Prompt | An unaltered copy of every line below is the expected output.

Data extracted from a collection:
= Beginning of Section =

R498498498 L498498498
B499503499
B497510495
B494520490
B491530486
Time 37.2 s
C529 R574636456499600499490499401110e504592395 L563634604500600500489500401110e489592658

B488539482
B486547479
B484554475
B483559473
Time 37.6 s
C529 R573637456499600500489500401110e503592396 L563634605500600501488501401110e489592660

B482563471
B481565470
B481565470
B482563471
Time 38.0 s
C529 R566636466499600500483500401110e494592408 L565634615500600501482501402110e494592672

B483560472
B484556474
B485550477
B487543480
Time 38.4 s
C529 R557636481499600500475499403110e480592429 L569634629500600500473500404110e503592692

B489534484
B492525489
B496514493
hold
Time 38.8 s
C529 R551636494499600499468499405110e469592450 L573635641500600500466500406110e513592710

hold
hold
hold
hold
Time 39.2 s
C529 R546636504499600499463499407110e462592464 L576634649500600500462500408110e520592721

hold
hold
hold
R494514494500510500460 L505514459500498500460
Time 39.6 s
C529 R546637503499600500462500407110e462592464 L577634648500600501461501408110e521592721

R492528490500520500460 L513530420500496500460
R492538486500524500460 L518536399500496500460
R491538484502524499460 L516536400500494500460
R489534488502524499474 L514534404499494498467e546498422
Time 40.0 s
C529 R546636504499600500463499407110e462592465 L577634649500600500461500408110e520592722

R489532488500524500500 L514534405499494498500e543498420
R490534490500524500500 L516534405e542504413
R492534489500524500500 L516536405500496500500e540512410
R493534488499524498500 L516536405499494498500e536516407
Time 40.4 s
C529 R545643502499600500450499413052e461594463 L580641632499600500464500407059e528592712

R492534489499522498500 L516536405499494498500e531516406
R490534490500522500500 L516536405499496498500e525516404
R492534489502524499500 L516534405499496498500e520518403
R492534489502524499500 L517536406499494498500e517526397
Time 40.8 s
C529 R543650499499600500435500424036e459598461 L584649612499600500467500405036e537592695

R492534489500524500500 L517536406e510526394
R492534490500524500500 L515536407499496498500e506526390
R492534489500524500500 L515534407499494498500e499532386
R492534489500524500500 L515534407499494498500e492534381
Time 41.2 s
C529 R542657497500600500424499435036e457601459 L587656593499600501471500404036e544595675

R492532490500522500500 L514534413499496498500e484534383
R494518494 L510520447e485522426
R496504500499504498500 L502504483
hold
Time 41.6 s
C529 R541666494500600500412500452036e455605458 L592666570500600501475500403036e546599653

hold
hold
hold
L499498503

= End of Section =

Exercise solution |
R498498498 L498498498
B499503499
B497510495
B494520490
B491530486
Time 37.2 s
C529 R574636456499600499490499401110e504592395 L563634604500600500489500401110e489592658

B488539482
B486547479
B484554475
B483559473
Time 37.6 s
C529 R573637456499600500489500401110e503592396 L563634605500600501488501401110e489592660

B482563471
B481565470
B481565470
B482563471
Time 38.0 s
C529 R566636466499600500483500401110e494592408 L565634615500600501482501402110e494592672

B483560472
B484556474
B485550477
B487543480
Time 38.4 s
C529 R557636481499600500475499403110e480592429 L569634629500600500473500404110e503592692

B489534484
B492525489
B496514493
hold
Time 38.8 s
C529 R551636494499600499468499405110e469592450 L573635641500600500466500406110e513592710

hold
hold
hold
hold
Time 39.2 s
C529 R546636504499600499463499407110e462592464 L576634649500600500462500408110e520592721

hold
hold
hold
R494514494500510500460 L505514459500498500460
Time 39.6 s
C529 R546637503499600500462500407110e462592464 L577634648500600501461501408110e521592721

R492528490500520500460 L513530420500496500460
R492538486500524500460 L518536399500496500460
R491538484502524499460 L516536400500494500460
R489534488502524499474 L514534404499494498467e546498422
Time 40.0 s
C529 R546636504499600500463499407110e462592465 L577634649500600500461500408110e520592722

R489532488500524500500 L514534405499494498500e543498420
R490534490500524500500 L516534405e542504413
R492534489500524500500 L516536405500496500500e540512410
R493534488499524498500 L516536405499494498500e536516407
Time 40.4 s
C529 R545643502499600500450499413052e461594463 L580641632499600500464500407059e528592712

R492534489499522498500 L516536405499494498500e531516406
R490534490500522500500 L516536405499496498500e525516404
R492534489502524499500 L516534405499496498500e520518403
R492534489502524499500 L517536406499494498500e517526397
Time 40.8 s
C529 R543650499499600500435500424036e459598461 L584649612499600500467500405036e537592695

R492534489500524500500 L517536406e510526394
R492534490500524500500 L515536407499496498500e506526390
R492534489500524500500 L515534407499494498500e499532386
R492534489500524500500 L515534407499494498500e492534381
Time 41.2 s
C529 R542657497500600500424499435036e457601459 L587656593499600501471500404036e544595675

R492532490500522500500 L514534413499496498500e484534383
R494518494 L510520447e485522426
R496504500499504498500 L502504483
hold
Time 41.6 s
C529 R541666494500600500412500452036e455605458 L592666570500600501475500403036e546599653

hold
hold
hold
L499498503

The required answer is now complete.